Empezó buscando trabajo de lo poco que sabía, electromecánica, después, poco a poco, se fue conformando con ser un pobre manya papeles, por último incluso dejó de molestarle la posibilidad de ser un simple cadete, a pesar de sus cuarenta años. Ahora sólo hojeaba los clasificados en busca de la salvación, fuera la que fuera.
Se vistió pesadamente, casi sin darse cuenta, atareado pensando en lo que haría si consiguiera trabajo, un sueño, más que eso, un sueño dentro de una pesadilla, que era en lo que se estaba convirtiendo su vida.
Se puso la misma ropa del día anterior, ni nada, así era como se sentía, nada.
Hacía unos meses que estaba viviendo en la casa de su madre, no había perdido sólo su ocupación, también a su familia, por culpa de la falta de trabajo y del dinero que cada vez era más escaso habían aparecido grietas en la pareja que, poco a poco, se transformaron en insalvables y optó por irse, para que no se destruyera el poco amor que aún quedaba entre ellos. Ahora se sentía peor, un hombre joven y fuerte, dependiendo del poco dinero que traía a casa su mamá que trabajaba por horas.
Fue hasta el puesto de la esquina, compró el diario, allí a pocos metros estaba el bar de siempre, se sentó a gastar los últimos pesos que le quedaban de la indemnización. Hizo lo que se juró que no volvería a hacer, pidió un café con leche con medialunas, y se puso a leer los cada vez más flacos clasificados.
Sin abrir el periódico ya sentía sobre los hombros la derrota, sin saber porqué seguía repitiendo hábitos inútiles. Lo atrapó un aviso de los que ofrecen muchos pesos en las horas libres. Lo leyó algo distraído, pero a mitad de página sintió como una revelación y volvió atrás en su lectura. Tantos avisos de este tipo había recorrido que no se explicó porqué se detuvo y lo leyó varias veces, sintió como un resorte en su interior.
¨¡¡¡Querés tener tu propio taller de confección y fabricar!!! aprendé a tener tu propia fuente de trabajo!!!!¨, decía el clasificado, con letras negras, llamativas.
- ¡Éste, sí! - se dijo, seguro de que era de esos que prestan o alquilan las máquinas para hacer trapos de piso o rejilla. Lo volvió a leer, cada vez se convencía más, sí, estaba seguro, era la llave del éxito.

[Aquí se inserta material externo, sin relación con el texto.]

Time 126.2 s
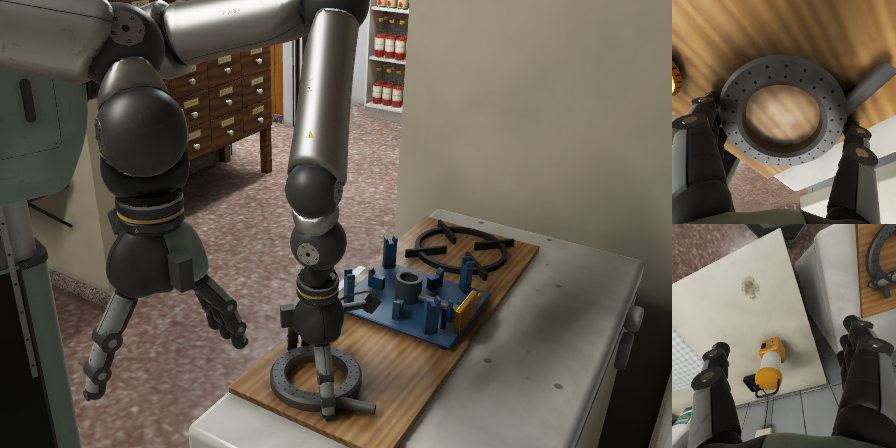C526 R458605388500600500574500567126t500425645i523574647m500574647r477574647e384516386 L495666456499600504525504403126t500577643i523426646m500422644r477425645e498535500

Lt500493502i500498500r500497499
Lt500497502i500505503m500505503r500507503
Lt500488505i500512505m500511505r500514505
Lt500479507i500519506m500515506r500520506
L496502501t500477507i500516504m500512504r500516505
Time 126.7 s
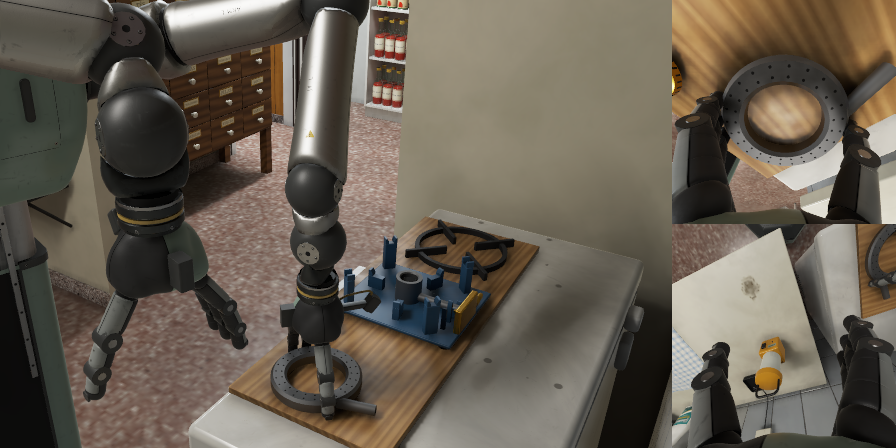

-Cuando me entreguen las máquinas, las pongo en el comedor de la vieja, ¡me tiene que aguantar! - mientras murmuraba estas cosas pensaba que llamaría a los pibes del barrio, les daría trabajo, ahora que todo estaba tan difícil no se iban a negar, no necesitaría pagarles mucho, con el hambre que había agarrarían cualquier cosa, al tiempo que ellos trabajaran él se convertiría, poco a poco, en un gran empresario del trapo de piso o rejilla, lo mismo daba, mientras los pibes trabajaran él se podría dedicar a lo suyo. No tuvo ninguna duda.
Pagó su desayuno, dejó una buena propina, no era cosa de pasar por miserable ahora que todo iba a funcionar, dobló en cuatro el diario, se lo puso debajo del brazo y salió dispuesto a conquistar el mundo. Antes de que llegara a la puerta, el gallego lo llamó.

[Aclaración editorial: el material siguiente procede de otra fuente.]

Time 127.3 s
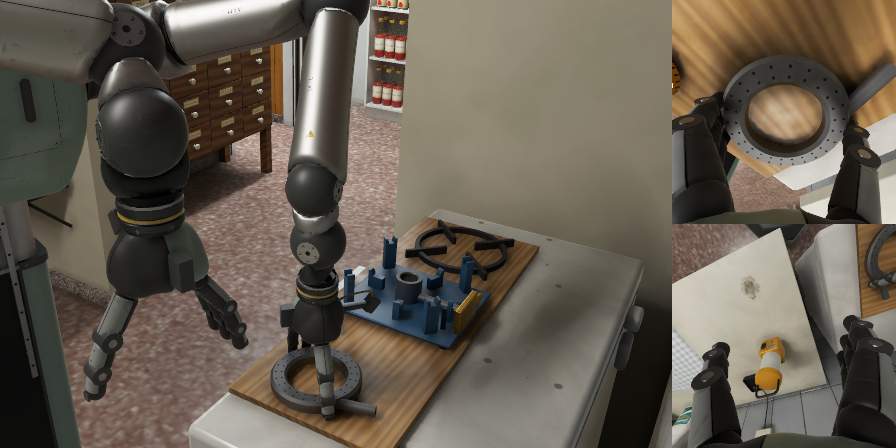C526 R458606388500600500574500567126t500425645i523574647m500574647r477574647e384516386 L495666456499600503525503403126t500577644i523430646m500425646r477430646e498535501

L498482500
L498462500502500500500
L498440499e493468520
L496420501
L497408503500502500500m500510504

- ¡Oiga, hombre, se olvidó el vuelto!
- Guardalo, gallego, es para vos -dijo ya un poco agrandado.
El dueño del bar se encogió de hombros y se guardó el dinero en el bolsillo.
El colectivo hacía rato que no venía, la cola era de media cuadra, pero no le importaba mucho la espera, se sentía pletórico porque intuía que todo iba a cambiar.
Pensaba dedicarse a lo que siempre le había gustado, reparar ascensores, era lo que lo había llevado a estudiar electromecánica, soportando todos esos años en el industrial, con unos compañeros de mierda y unos profesores que no dejaban de tomarle el pelo, hasta el punto que todos, hasta los docentes, lo llamaban "el ascensorista".
El apodo nació una tarde durante los primeros meses de clases, allá por primer año. En un recreo, se había puesto a explicarle a Morelli, un compañero petiso y rechoncho, sobre la posibilidad de dedicarse a reparar ascensores. Estaba contento de haber encontrado alguien que escuchara su proyecto, Morelli era el único al que faltaba contárselo. En ese momento pasó el profesor de historia y sin mirarlo dijo en voz alta: ¨¡quinto piso, lenceríaaa!¨, provocando la risa de todos sus compañeros. A partir de allí todos lo llamaron ¨el ascensorista¨. Nunca pudo superar el odio a ese profesor ni a sus compañeros, que no paraban de hacerle la vida imposible.
-Por favor, Andrade, me va a buscar el borrador a secretaría - decía el profesor de matemáticas.
- Que vaya este, que con el ascensor hace más rápido - decía Andrade, desatando la risa de todos en la clase.
Mientras él se ponía colorado y se imaginaba las más terribles de las venganzas, como que algún día, algunos de ellos se quedaría encerrado en un ascensor y él tendría que rescatarlo, allí sí sería él quien reiría, lo dejaría encerrado un rato largo, disfrutando de los gritos de miedo que saldrían desde dentro del ascensor.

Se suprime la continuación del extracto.